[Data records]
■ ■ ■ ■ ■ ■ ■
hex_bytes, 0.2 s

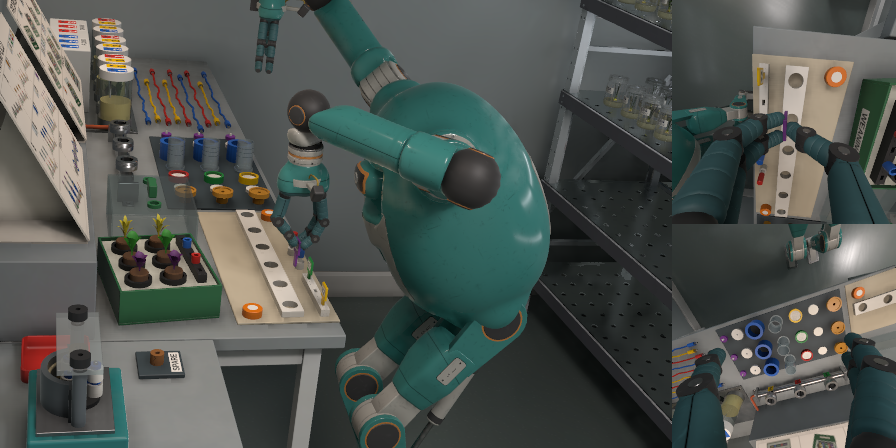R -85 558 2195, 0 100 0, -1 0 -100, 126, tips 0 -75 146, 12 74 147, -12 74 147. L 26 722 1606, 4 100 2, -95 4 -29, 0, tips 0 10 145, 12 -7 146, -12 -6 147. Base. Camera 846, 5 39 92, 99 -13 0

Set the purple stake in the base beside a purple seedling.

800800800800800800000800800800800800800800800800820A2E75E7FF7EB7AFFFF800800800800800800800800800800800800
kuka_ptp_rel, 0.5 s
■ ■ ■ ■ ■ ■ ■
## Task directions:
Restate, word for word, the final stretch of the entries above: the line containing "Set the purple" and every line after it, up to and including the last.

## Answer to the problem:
Set the purple stake in the base beside a purple seedling.

800800800800800800000800800800800800800800800800820A2E75E7FF7EB7AFFFF800800800800800800800800800800800800
kuka_ptp_rel, 0.5 s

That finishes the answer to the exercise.